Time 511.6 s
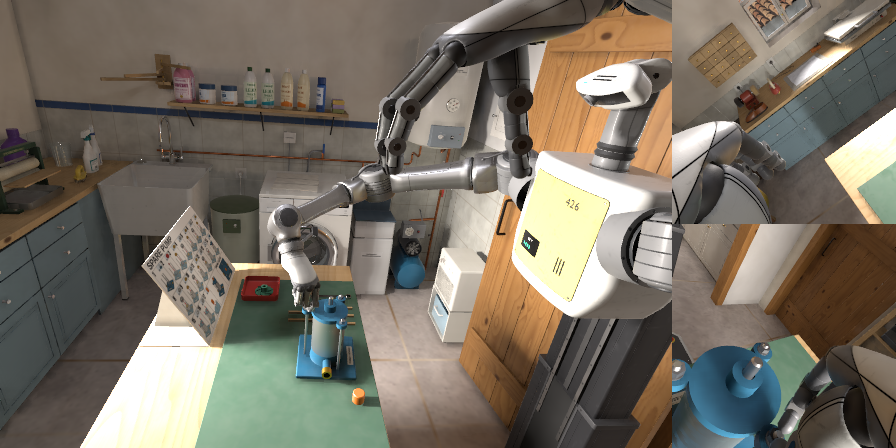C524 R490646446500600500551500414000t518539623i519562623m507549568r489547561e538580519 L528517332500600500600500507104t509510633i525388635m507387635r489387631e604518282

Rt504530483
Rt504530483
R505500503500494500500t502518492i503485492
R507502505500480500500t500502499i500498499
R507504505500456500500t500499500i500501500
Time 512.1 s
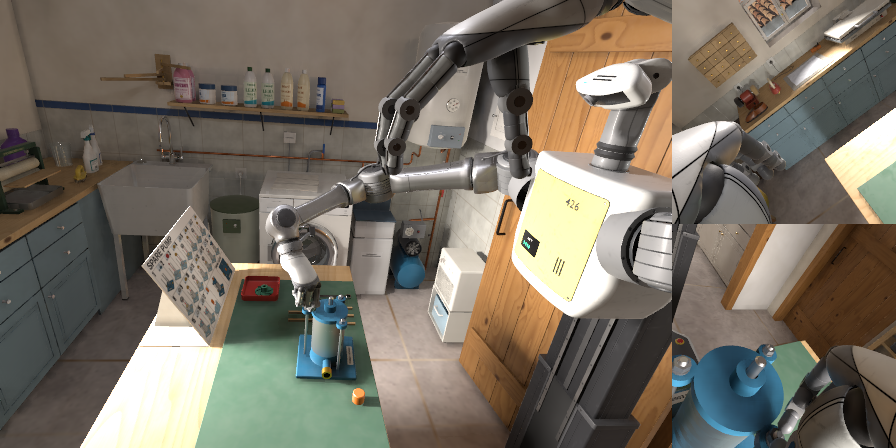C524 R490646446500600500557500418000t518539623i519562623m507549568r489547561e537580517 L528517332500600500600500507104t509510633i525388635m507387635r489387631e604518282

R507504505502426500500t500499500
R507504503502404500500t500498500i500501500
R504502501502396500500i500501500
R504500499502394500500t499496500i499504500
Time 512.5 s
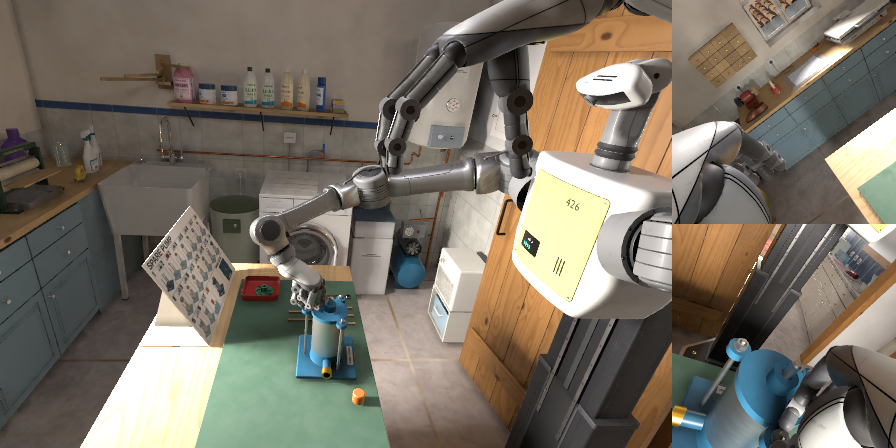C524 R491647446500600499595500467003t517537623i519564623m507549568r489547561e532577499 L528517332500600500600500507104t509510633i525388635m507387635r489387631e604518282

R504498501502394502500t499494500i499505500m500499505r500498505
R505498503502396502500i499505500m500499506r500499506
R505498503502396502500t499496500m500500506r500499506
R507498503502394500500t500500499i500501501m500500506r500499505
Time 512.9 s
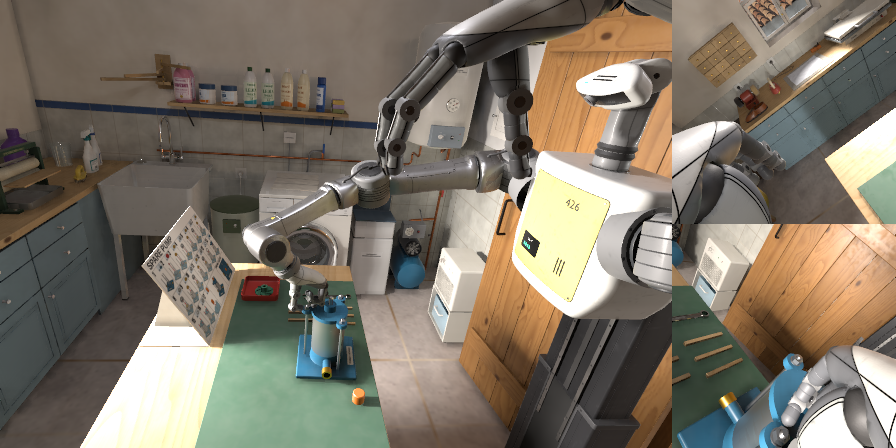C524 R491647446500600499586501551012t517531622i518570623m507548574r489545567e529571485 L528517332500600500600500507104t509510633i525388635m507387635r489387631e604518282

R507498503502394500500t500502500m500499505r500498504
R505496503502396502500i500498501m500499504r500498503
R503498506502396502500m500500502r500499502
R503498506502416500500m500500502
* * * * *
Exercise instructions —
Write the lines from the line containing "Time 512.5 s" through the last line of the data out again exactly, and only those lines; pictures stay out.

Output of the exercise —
Time 512.5 s
C524 R491647446500600499595500467003t517537623i519564623m507549568r489547561e532577499 L528517332500600500600500507104t509510633i525388635m507387635r489387631e604518282

R504498501502394502500t499494500i499505500m500499505r500498505
R505498503502396502500i499505500m500499506r500499506
R505498503502396502500t499496500m500500506r500499506
R507498503502394500500t500500499i500501501m500500506r500499505
Time 512.9 s
C524 R491647446500600499586501551012t517531622i518570623m507548574r489545567e529571485 L528517332500600500600500507104t509510633i525388635m507387635r489387631e604518282

R507498503502394500500t500502500m500499505r500498504
R505496503502396502500i500498501m500499504r500498503
R503498506502396502500m500500502r500499502
R503498506502416500500m500500502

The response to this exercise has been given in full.